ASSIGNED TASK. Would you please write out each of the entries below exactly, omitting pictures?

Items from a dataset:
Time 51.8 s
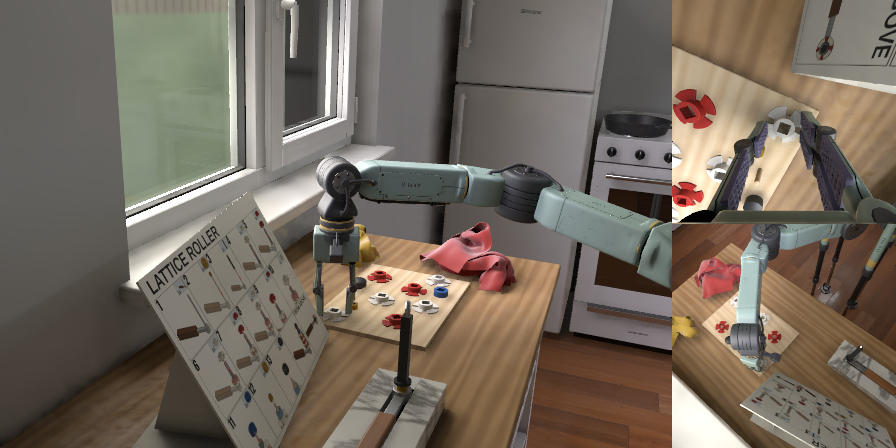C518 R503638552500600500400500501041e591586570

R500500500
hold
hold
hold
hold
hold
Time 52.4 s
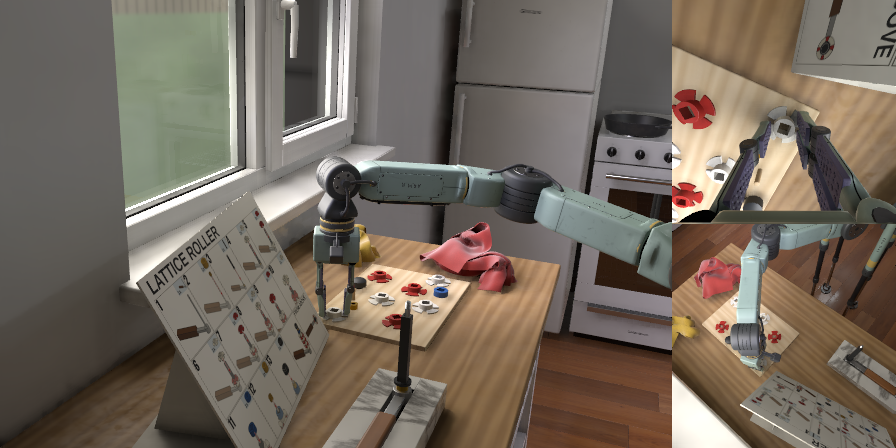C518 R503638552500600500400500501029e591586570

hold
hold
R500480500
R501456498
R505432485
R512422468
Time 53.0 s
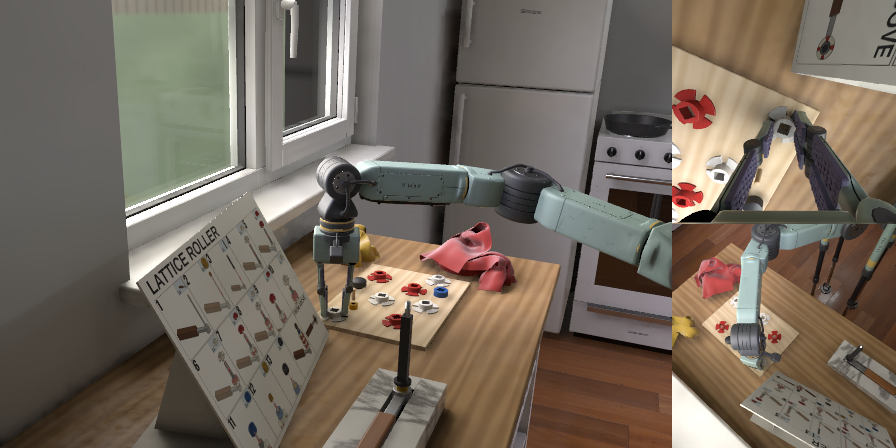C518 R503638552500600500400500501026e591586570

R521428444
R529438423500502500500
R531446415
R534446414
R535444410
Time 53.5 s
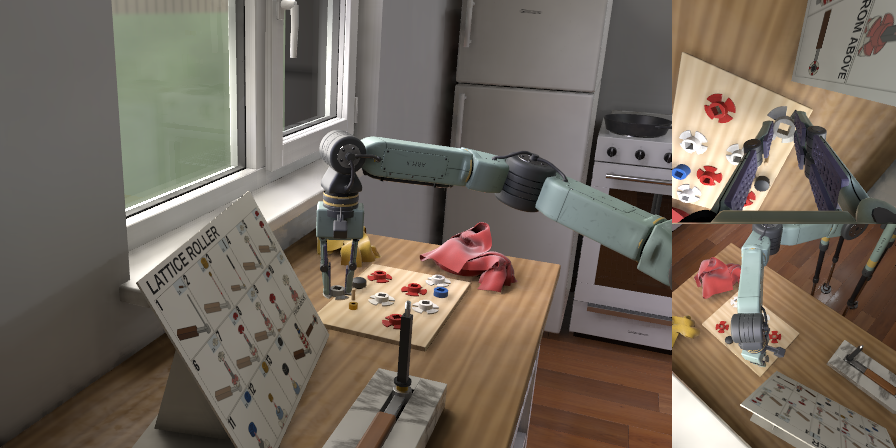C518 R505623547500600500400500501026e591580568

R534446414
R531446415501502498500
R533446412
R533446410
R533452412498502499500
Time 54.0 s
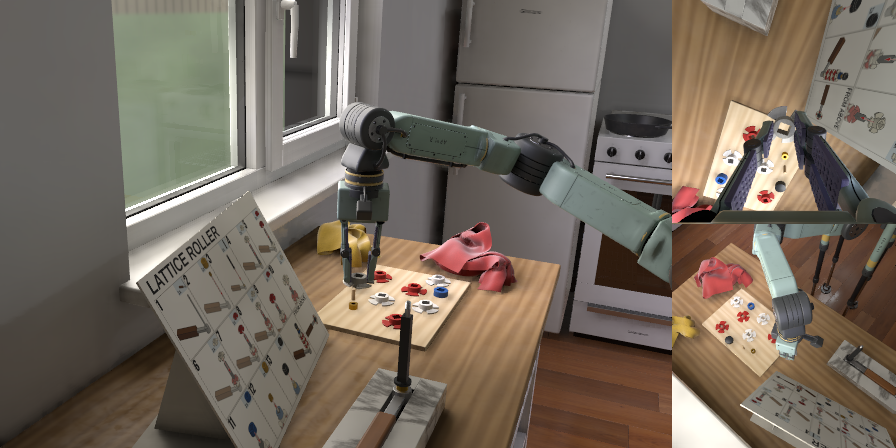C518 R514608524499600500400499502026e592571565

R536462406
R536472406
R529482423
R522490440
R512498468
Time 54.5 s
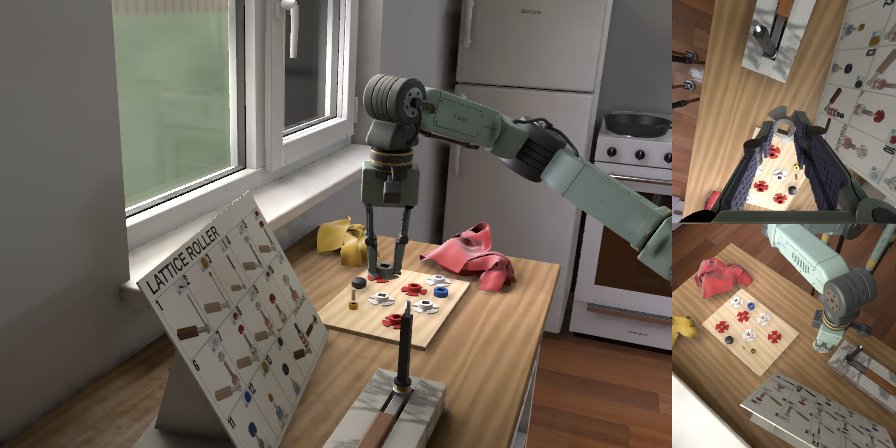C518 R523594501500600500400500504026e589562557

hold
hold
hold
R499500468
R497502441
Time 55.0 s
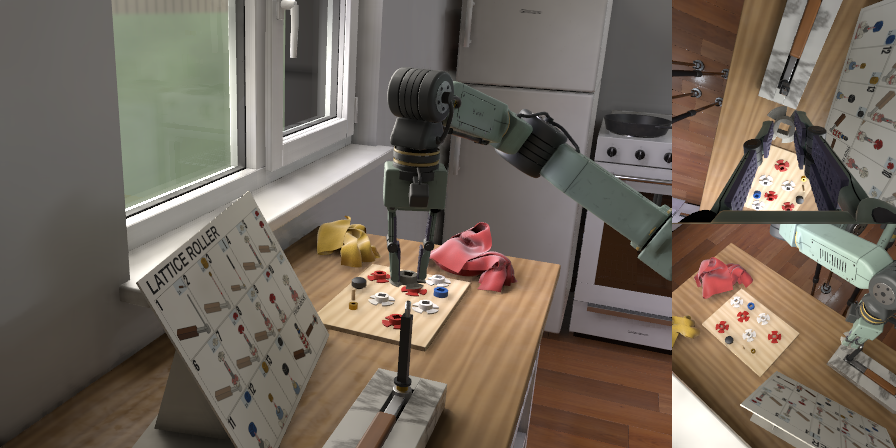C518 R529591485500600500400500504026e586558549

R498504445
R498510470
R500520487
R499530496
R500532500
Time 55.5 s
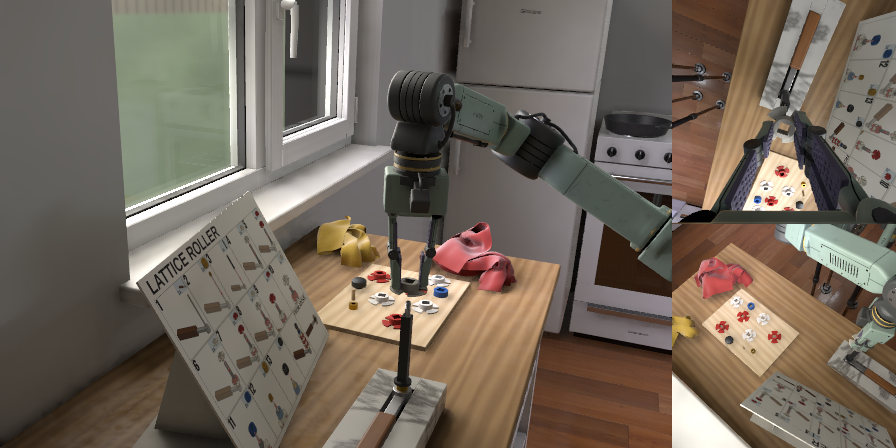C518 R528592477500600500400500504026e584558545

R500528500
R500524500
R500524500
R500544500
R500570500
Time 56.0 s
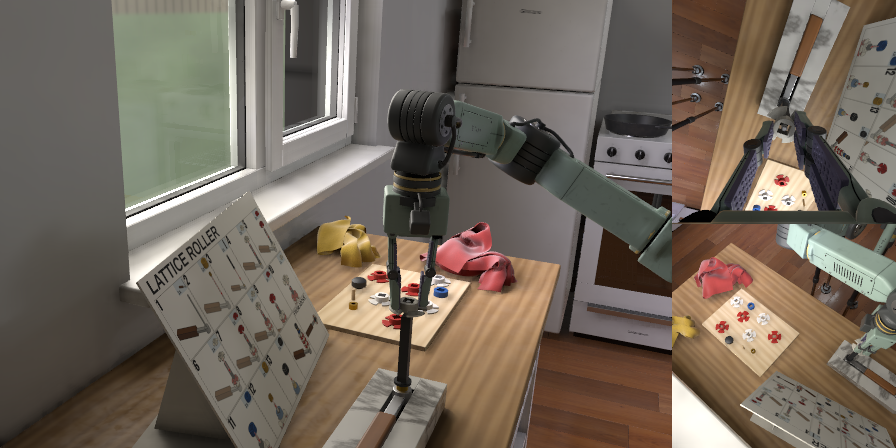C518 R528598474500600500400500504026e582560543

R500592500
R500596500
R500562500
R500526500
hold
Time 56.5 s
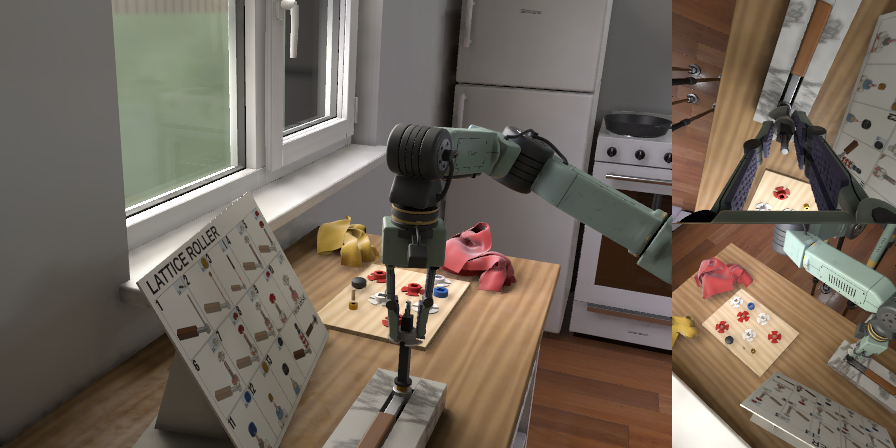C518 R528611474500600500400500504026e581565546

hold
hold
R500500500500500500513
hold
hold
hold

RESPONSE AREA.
Time 51.8 s
C518 R503638552500600500400500501041e591586570

R500500500
hold
hold
hold
hold
hold
Time 52.4 s
C518 R503638552500600500400500501029e591586570

hold
hold
R500480500
R501456498
R505432485
R512422468
Time 53.0 s
C518 R503638552500600500400500501026e591586570

R521428444
R529438423500502500500
R531446415
R534446414
R535444410
Time 53.5 s
C518 R505623547500600500400500501026e591580568

R534446414
R531446415501502498500
R533446412
R533446410
R533452412498502499500
Time 54.0 s
C518 R514608524499600500400499502026e592571565

R536462406
R536472406
R529482423
R522490440
R512498468
Time 54.5 s
C518 R523594501500600500400500504026e589562557

hold
hold
hold
R499500468
R497502441
Time 55.0 s
C518 R529591485500600500400500504026e586558549

R498504445
R498510470
R500520487
R499530496
R500532500
Time 55.5 s
C518 R528592477500600500400500504026e584558545

R500528500
R500524500
R500524500
R500544500
R500570500
Time 56.0 s
C518 R528598474500600500400500504026e582560543

R500592500
R500596500
R500562500
R500526500
hold
Time 56.5 s
C518 R528611474500600500400500504026e581565546

hold
hold
R500500500500500500513
hold
hold
hold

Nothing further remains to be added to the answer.